Comparing profiles and processes for the selective isolation and application of extracellular vesicles in regenerative therapeutics: with an initial regenerative dermatology focus

Regenerative medicine has long focused on the application of mesenchymal stem cells (MSCs). However, risk of immunogenicity, evidence of limited engraftment in vivo and pragmatic considerations (e.g. storage) have hindered clinical translation. These limitations have resulted in a move towards extracellular vesicles (EVs) as a potential cell-free alternative. Dermatology is one field looking to apply EVs for regenerative applications targeting tissue form and function. However, there are several challenges to overcome if we are to progress both the clinical and commercial translation of EV therapeutics. This thesis sought to evaluate some of these key challenges.

One major barrier to the translation of EV therapies is an inability to reproducibly isolate high yields of pure EVs due to a lack of optimal isolation methods. The first three experimental chapters of this thesis therefore focused on defining and evaluating parameters relevant to EV isolation. Chapter 2 centres around the optimisation of downstream EV characterisation method western blotting utilised throughout the remainder of the thesis. Chapter 2 also includes the validation of multiple EV isolation methods (ultracentrifugation; UC, polyethylene glycol; PEG precipitation and an aqueous two-phase system; ATPS), which are applied in Chapter 4 to compare EV recovery for therapeutic applications.

Chapter 3 collates the findings of a survey that sought to cross-compare a variety of parameters (e.g. EV source, starting volume, operator experience, application and implementation) governing the selection of EV isolation method(s) across disciplines (e.g. academic, industry, clinical). Outcomes highlighted growth in the clinical application of EVs for therapeutics and diagnostics. In addition to identifying EV isolation method selection to be most impacted by downstream application and implementation (e.g. cost, scalability, time efficiency etc), as well as operator experience.

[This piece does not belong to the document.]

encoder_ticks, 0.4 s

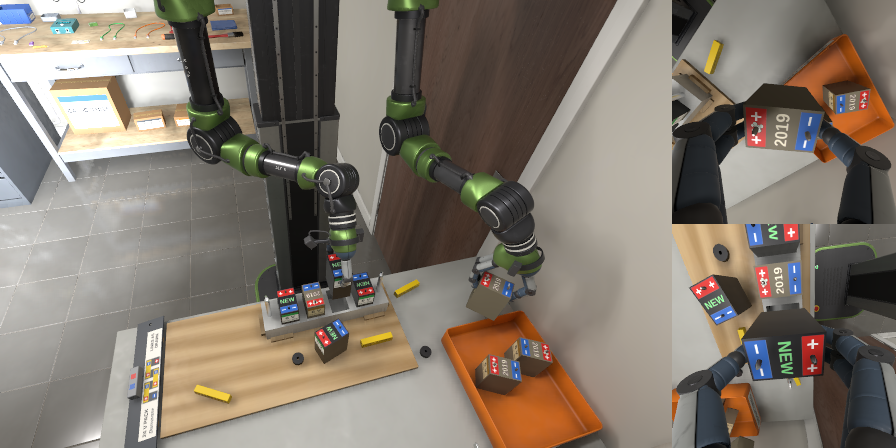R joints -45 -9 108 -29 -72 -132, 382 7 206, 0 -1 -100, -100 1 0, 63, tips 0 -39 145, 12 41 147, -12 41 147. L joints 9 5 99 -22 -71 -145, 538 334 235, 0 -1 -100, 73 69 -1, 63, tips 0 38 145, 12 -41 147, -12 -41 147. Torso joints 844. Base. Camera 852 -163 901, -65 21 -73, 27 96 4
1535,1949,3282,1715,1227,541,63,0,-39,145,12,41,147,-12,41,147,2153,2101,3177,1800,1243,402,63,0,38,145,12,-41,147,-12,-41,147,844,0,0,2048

Chapter 4 continued the comparison of EV isolation methods, evaluating relative EV purity and yield following isolating by UC, PEG precipitation, ATPS, total exosome isolation reagent (TEIR) or size exclusion chromatography (SEC). EV enriched fractions could be obtained via all methods. However, EV recovery varied in terms of both purity and the expression of common protein markers associated with biogenesis (e.g. Alg-2-interacting protein X; Alix, Annexin A2, CD9, CD63 and CD81) between isolation methods. In addition to variations in EV yield and profile, disparity was observed between downstream methods for evaluating sample purity, with notable differences seen between particle to protein (PtP) ratios and tetraspanin (CD9, CD81 and CD63) positive particle recovery. Furthermore, ATPS was shown to compromise downstream analysis. Overall, EV isolation by UC or SEC provided the highest proportion of tetraspanin positive particles. These methods were also selected by EV researchers to have the best overall efficiency, in terms of pragmatic considerations surrounding implementation (e.g. scalability and cost). Based on these outcomes UC was selected for application in the final study in Chapter 5

In Chapter 5 UC was applied to isolate EVs for evaluation of the impact of MSC source on EV profile for prospective applications in regenerative dermatology. EVs were compared from adult (bone marrow; BM) and perinatal (umbilical cord; UB) MSCs, in addition to a commercially available EV product marketed for topical regenerative dermatology applications. Similar profiles were seen when applying a variety of analysis methods (e.g. imaging, marker expression, Raman spectroscopy; RS, proteomics). However, notable differences could be observed in relative tetraspanin expression between the three EV preparations (e.g. upregulation of CD63 in BM-MSC derived EVs). In addition, the commercial EV preparation displayed a comparatively low purity, which was identified both qualitatively (cryo-TEM) and quantitatively (PtP). Proteomic analysis of EVs predicted pathways relevant to regenerative dermatology, such as keratinocyte migration, in all three EV preparations, with pathways indicated to be comparatively upregulated in BM-MSC derived EVs. Whilst all three EV preparations were indicated to have potential for regenerative dermatology applications, variations observed in their profile could impact downstream biological function.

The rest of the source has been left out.